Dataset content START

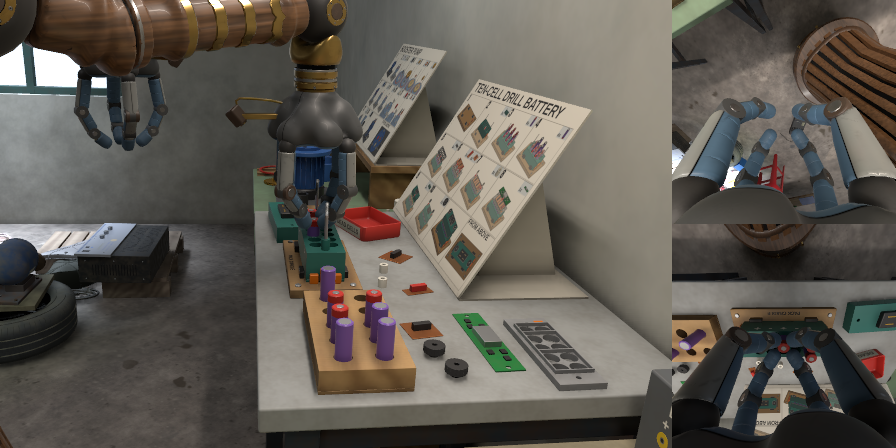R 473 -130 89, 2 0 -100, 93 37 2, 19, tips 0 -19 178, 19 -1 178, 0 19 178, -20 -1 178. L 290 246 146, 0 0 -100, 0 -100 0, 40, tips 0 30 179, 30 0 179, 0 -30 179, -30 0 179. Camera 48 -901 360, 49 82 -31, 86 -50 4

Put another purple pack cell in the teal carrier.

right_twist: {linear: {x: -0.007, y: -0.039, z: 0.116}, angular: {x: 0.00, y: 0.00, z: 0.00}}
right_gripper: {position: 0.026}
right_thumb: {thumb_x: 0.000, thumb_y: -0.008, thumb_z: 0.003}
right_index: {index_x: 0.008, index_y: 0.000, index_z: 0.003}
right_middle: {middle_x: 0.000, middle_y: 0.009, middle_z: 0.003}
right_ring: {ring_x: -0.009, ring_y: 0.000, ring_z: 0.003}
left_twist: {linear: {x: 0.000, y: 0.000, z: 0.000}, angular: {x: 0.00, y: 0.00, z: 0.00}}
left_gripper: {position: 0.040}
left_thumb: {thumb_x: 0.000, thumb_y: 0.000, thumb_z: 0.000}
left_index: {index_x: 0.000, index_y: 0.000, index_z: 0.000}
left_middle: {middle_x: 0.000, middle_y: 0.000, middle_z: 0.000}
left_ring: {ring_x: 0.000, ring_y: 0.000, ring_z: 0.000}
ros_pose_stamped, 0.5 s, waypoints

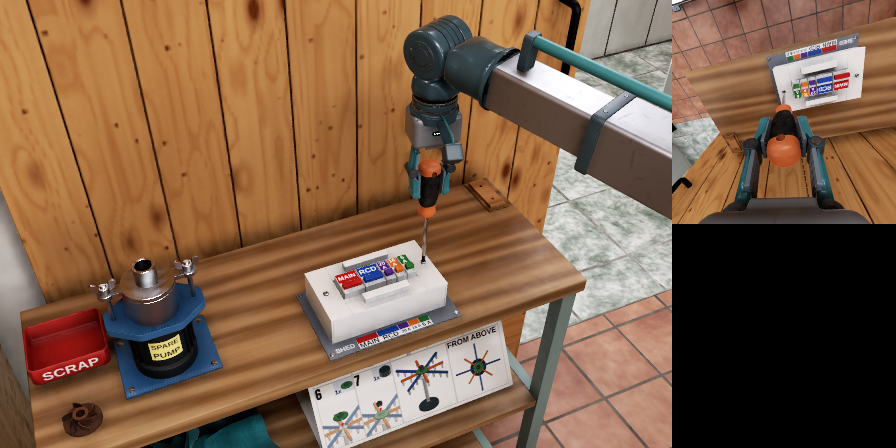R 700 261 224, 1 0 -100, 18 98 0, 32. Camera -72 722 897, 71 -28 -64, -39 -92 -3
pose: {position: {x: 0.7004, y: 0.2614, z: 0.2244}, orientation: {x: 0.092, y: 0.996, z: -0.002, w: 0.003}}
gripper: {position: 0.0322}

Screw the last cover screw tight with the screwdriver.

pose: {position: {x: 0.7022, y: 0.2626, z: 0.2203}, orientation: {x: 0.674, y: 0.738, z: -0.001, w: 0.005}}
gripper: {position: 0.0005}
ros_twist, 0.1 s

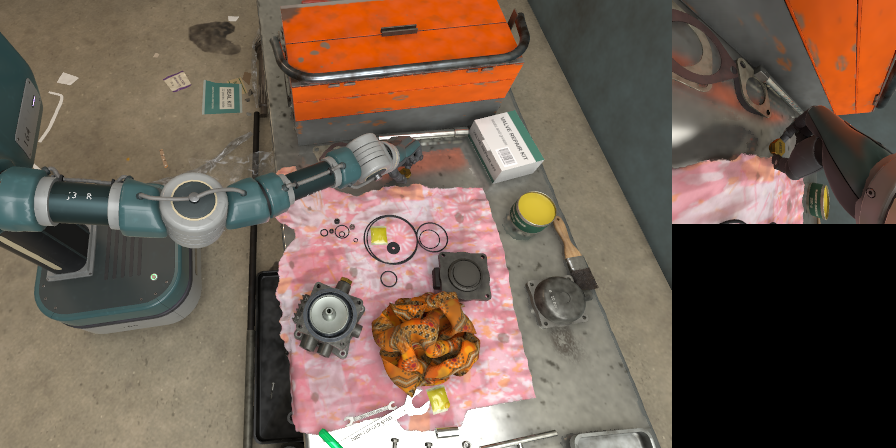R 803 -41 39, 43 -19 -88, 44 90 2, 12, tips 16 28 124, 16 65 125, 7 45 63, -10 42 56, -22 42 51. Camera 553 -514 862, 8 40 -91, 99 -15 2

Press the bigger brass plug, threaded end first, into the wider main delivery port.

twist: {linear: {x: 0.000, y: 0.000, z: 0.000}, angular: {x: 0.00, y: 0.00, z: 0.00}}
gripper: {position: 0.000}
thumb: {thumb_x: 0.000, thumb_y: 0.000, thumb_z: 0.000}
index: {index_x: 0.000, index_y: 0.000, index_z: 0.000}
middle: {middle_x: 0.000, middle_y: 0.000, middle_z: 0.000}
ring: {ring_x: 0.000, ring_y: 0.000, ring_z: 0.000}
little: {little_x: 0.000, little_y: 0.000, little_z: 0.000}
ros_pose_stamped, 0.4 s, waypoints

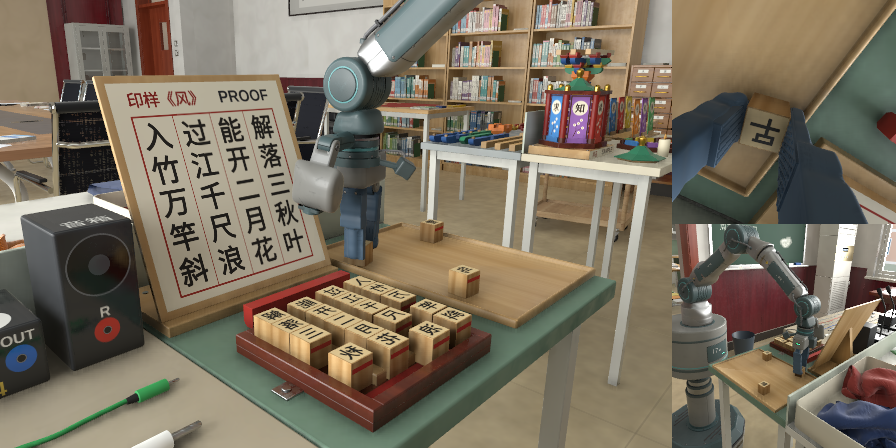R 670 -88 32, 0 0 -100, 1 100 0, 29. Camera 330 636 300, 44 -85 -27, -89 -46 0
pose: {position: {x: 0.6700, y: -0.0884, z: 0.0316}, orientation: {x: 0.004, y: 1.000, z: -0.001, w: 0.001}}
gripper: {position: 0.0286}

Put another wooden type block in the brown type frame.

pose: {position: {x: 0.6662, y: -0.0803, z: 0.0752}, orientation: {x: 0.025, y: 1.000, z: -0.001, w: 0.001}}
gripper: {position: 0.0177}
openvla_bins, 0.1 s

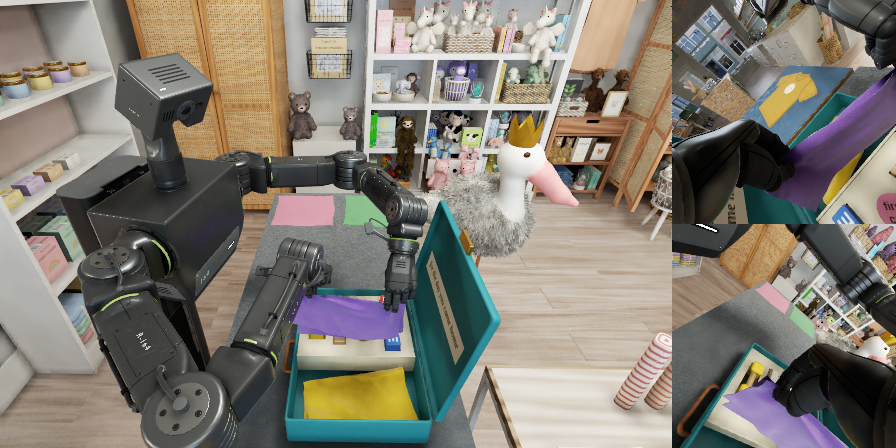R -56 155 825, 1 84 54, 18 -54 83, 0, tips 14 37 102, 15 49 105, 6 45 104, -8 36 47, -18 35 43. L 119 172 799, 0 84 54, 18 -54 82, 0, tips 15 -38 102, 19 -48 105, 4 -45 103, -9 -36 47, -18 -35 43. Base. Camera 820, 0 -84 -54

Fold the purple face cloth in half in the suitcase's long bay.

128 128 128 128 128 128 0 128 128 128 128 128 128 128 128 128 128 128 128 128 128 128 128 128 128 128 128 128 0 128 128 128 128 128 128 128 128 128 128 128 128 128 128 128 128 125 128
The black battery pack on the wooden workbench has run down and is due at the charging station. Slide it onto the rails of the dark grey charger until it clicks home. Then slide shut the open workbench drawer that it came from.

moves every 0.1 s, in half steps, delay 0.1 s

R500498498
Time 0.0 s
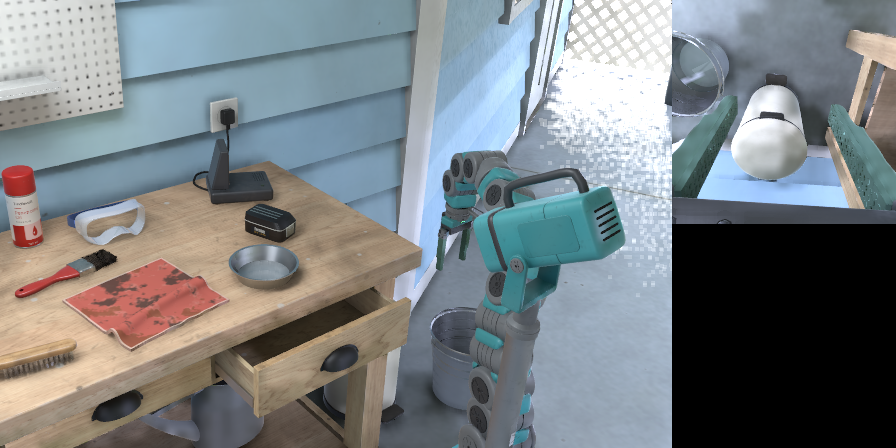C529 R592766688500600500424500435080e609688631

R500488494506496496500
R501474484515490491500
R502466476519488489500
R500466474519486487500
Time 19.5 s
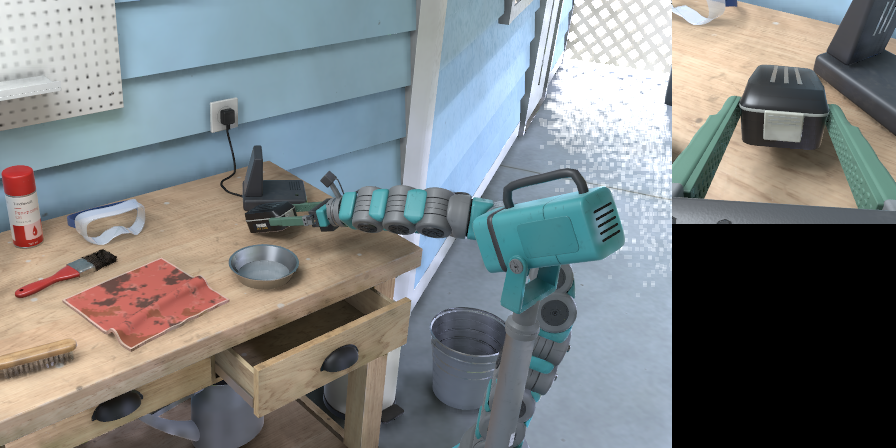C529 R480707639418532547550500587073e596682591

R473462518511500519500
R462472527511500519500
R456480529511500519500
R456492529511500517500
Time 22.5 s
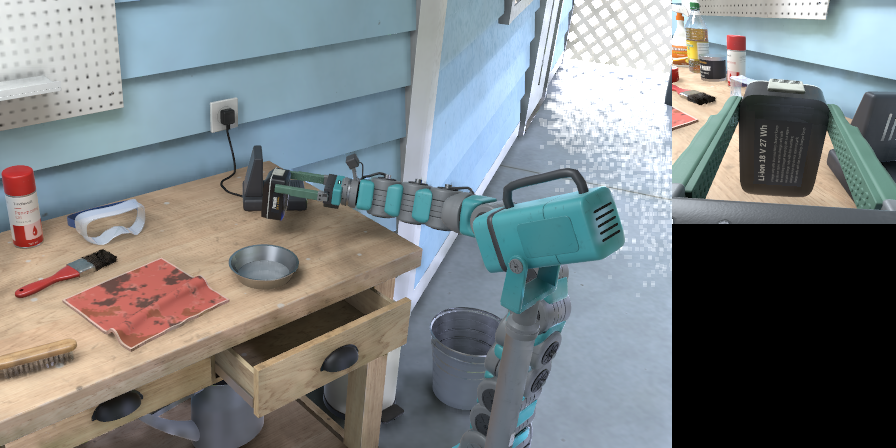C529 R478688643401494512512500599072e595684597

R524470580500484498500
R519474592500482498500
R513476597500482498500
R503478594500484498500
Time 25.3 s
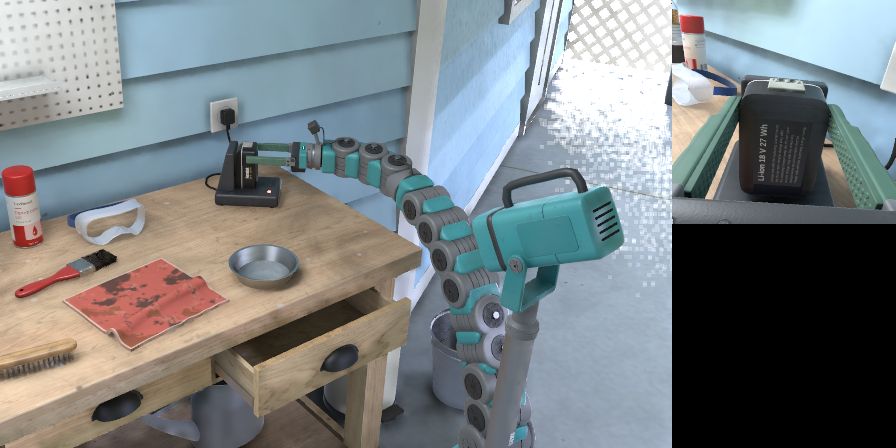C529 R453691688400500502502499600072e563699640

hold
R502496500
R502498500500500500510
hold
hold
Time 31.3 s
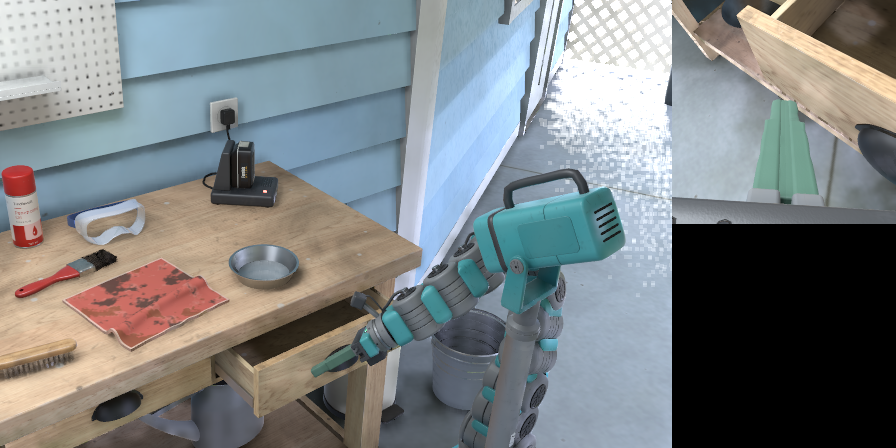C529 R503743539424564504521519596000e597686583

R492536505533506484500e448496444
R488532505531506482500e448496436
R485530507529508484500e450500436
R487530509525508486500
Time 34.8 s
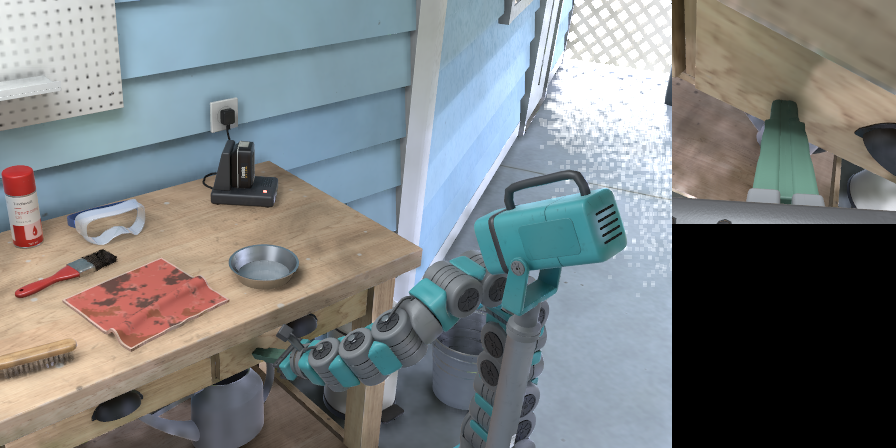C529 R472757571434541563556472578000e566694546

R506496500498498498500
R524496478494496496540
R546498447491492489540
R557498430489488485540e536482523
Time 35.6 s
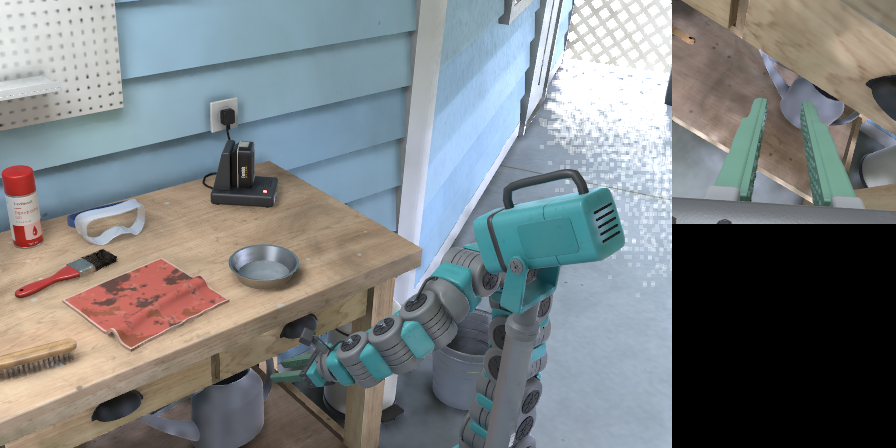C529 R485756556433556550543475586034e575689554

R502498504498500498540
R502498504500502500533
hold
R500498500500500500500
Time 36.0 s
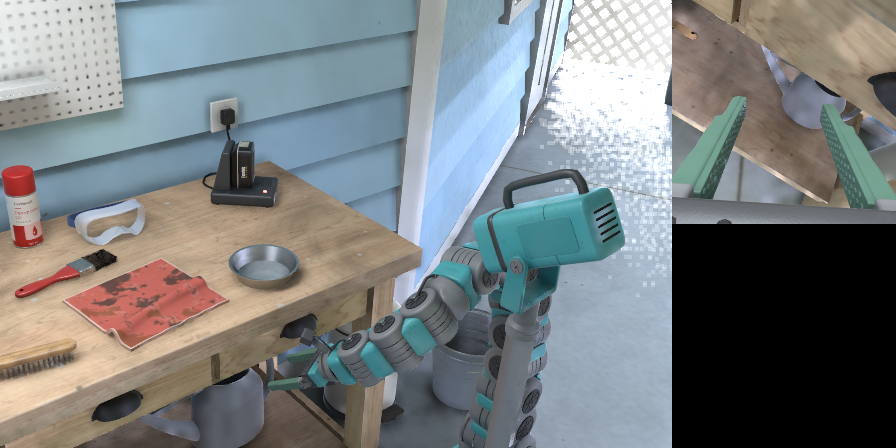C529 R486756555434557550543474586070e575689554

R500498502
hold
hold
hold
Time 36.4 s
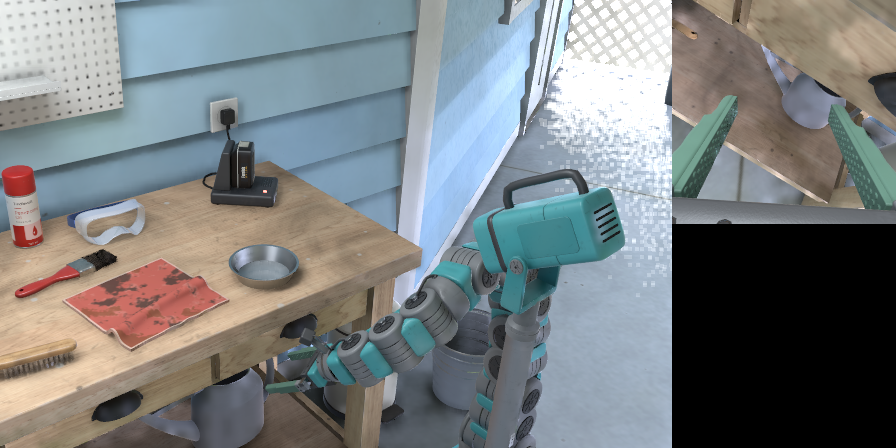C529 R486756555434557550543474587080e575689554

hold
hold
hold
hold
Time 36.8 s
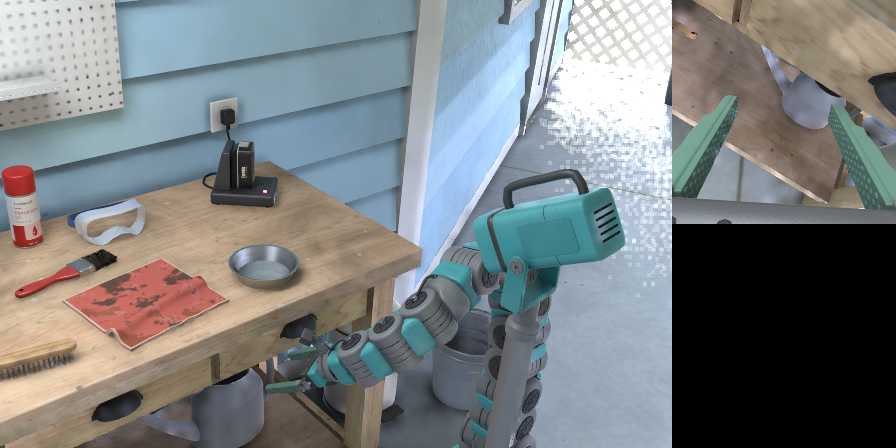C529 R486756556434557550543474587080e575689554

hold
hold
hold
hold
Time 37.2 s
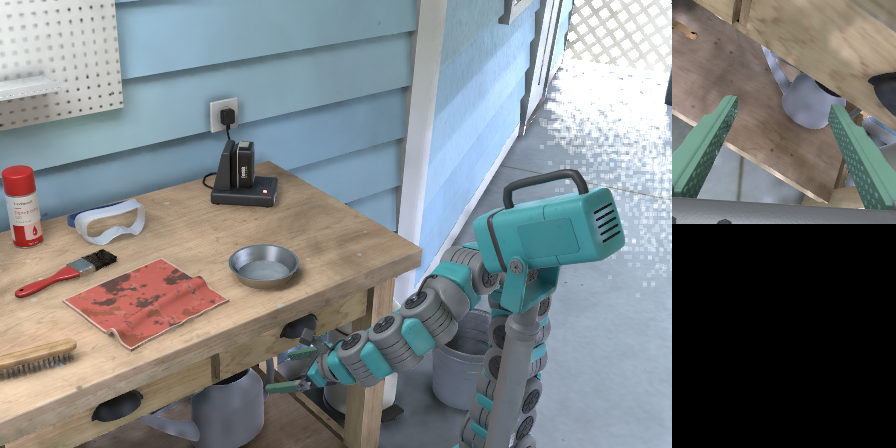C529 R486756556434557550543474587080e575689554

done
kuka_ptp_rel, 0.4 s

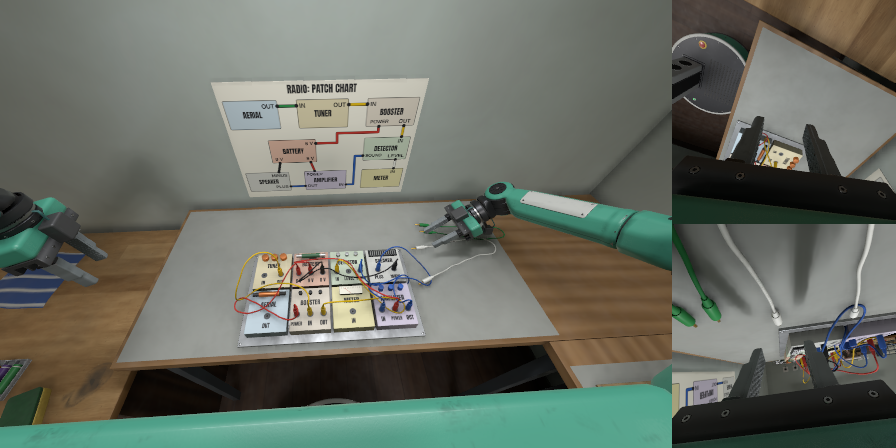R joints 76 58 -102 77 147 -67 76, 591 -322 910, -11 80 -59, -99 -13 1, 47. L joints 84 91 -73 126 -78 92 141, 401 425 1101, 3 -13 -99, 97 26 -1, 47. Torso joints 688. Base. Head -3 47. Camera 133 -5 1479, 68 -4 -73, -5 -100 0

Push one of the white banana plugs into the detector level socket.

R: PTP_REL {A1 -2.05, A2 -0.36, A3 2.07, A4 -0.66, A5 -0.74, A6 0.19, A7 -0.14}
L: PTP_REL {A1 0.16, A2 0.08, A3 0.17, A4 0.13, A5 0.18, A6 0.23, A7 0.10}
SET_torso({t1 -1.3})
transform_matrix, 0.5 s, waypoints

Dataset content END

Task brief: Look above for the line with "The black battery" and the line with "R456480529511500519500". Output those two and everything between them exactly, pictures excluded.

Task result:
The black battery pack on the wooden workbench has run down and is due at the charging station. Slide it onto the rails of the dark grey charger until it clicks home. Then slide shut the open workbench drawer that it came from.

moves every 0.1 s, in half steps, delay 0.1 s

R500498498
Time 0.0 s
C529 R592766688500600500424500435080e609688631

R500488494506496496500
R501474484515490491500
R502466476519488489500
R500466474519486487500
Time 19.5 s
C529 R480707639418532547550500587073e596682591

R473462518511500519500
R462472527511500519500
R456480529511500519500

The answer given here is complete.